For the generated stub object to be able to handle such values, it needs an AnnotationFormatterFactory, eg. Jsr310DateTimeFormatAnnotationFormatterFactory.

A special constructor needs to be used when creating an instance of the stub:

RestControllerStub(ObjectMapper(), Jsr310DateTimeFormatAnnotationFormatterFactory())

Contributing

We welcome bug fixes and new features in the form of pull requests. If you'd like to contribute, please be mindful of the following guidelines:

  • Start with raising an issue
  • All changes should include suitable tests, whether to demonstrate the bug or exercise and document the new feature.
  • Please make one change per pull request.
  • Use conventional commits
  • If the new feature is significantly large/complex/breaks existing behaviour, please first post a summary on the issue to generate a discussion.

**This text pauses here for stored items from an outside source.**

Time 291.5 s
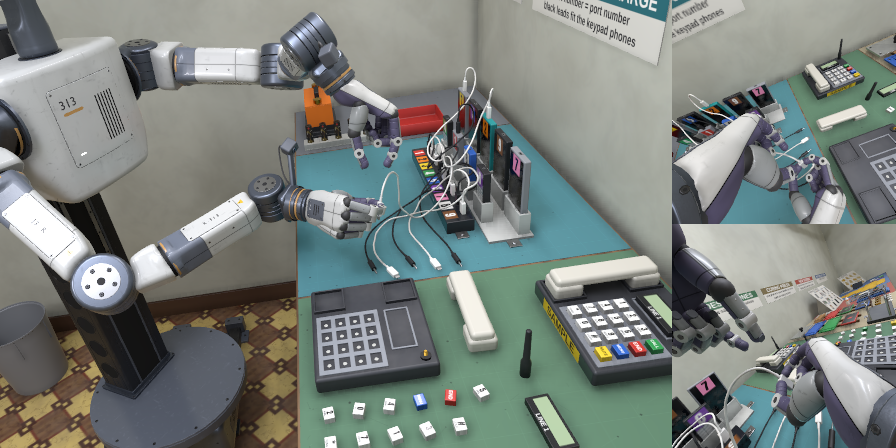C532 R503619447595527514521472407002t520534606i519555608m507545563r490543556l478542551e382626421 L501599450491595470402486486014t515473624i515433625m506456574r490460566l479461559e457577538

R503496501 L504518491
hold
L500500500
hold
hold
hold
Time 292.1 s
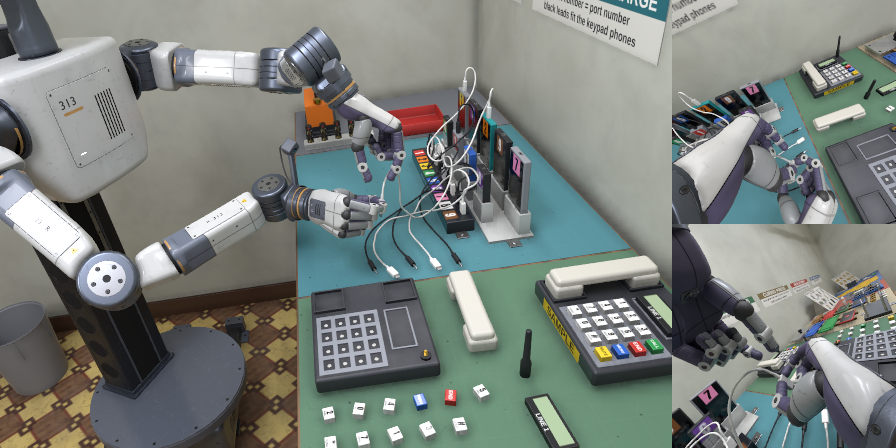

This will avoid significant amounts of coding time spent on changes that ultimately get rejected.
  • Try to avoid reformats of files that change the indentation, spaces to tabs etc., as this makes reviewing diffs much more difficult.

Preferred approach

Probably the best way to add functionality to this project is through tests.

Here is an example commit of adding support for Kotlin vararg.

That commit doesn't show how the change actually came about, but here are the steps that were taken in the following order:

  1. Add a new resource to a controller in the integration tests
  2. Build the project so that the stubs are updated
  3. Add a failing integration test
  4. Make a change in the library that makes the test pass

In the majority of cases following the above steps should suffice.